Cuidado também é cultura

A toalha, bordada e amassada

A toalha, bordada e amassada

Engana-se quem pensa que quando me refiro à falta de cultura, a quanto me incomoda a falta de cultura, estou reclamando sobre Bach, Beethoven ou Shakespeare. Isso seria “erudição”.

Havia um cuidado com as coisas no tempo de mamãe, por exemplo, de saudosa memória (ontem, dois anos de falecimento). Mamãe era chique, suas mesas impecáveis. Tinha muito dinheiro quando emigrou para Israel e doou ao kibutz todo o seu enxoval mineiro de linhos bordados para serem usados por quem os pegasse ao acaso da lavanderia comum, onde, claro, não havia quem os engomasse. De volta ao Brasil, retomou a sofisticação, mas depois que papai morreu e nos mudamos para o Rio, adquiriu o hábito de ela mesma cuidar das coisas que lhe importavam mais. Sempre lavava e passava a roupa sozinha, por exemplo, algo de que me considero incapaz.

Quando Alan relembra a mãe dele, então, é uma humilhação só: uma dona de casa perfeita, o chão sempre brilhando, a louça cintilando, perfeitamente vestida e maquiada e ainda exímia biscoiteira, fazedora de cookies inigualáveis (cookies de comer, é claro). Mas quando reclamo da roupa lavada, pegunta por que não a levo ao chinês da esquina, coisa que não existe no Brasil. Alan, aliás, neste aspecto de manutenção da casa tornou-se um perfeito marido brasileiro: não lava um copo, nem sequer o leva para a pia.

Já minha “secretária” Ivete, que é perfeitamente capaz de sentar-se comigo à mesa para um café e conversar sobre tablets, celulares e política nacional (embora ignore que Lula e Dilma são farinha da mesma marca, um só saco prestes a estourar), não entende de jeito nenhum o valor, artístico e de estimação, da única toalha de mesa que herdei de mamãe, em linho bordado da Ilha da Madeira e que só uso em duas ocasiões: Pessach e Thanksgiving.

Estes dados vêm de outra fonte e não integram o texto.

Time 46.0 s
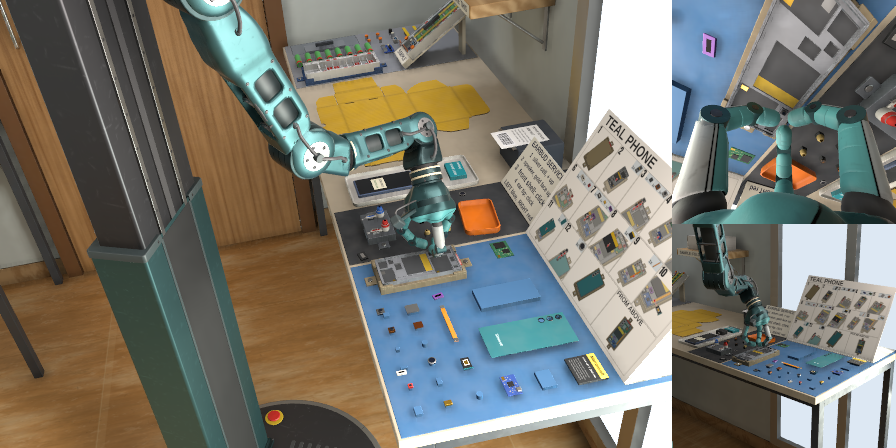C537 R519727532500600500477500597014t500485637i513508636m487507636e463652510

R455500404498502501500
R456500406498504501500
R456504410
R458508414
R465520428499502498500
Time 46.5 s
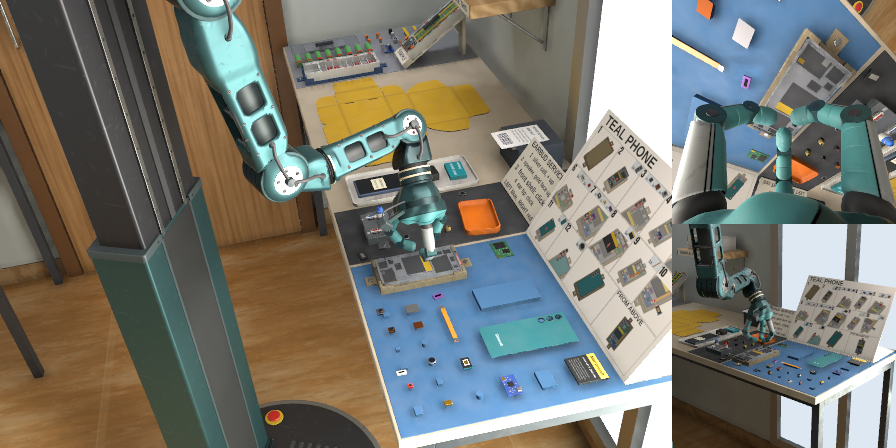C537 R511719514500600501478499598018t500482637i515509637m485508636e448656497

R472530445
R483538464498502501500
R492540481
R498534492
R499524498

Nas quais, aliás, está sempre, invariavelmente, manchada e amassada, um trapo que tento esticar na mesa, porque na hora da ceia já trabalhei o dia todo e não tive tempo, nem vontade, de dar uma caprichada extra — uma preguiça herdada do tempo das mucamas.

Mas o resultado me deixa tristíssima, é claro. Mesmo destino tem sido enfrentado pelos copos de cristal com o monograma de papai, todos miraculosamente opacos e manchados, com as bordas quebradas e desaparecendo aos poucos.

Decididamente, nosso mundo descartável não se importa com as coisas sofisticadas.
Para tentar remediar, já que não posso dispensar a ajuda, este ano lavei e passei eu mesma a toalha do Seder. A conferir.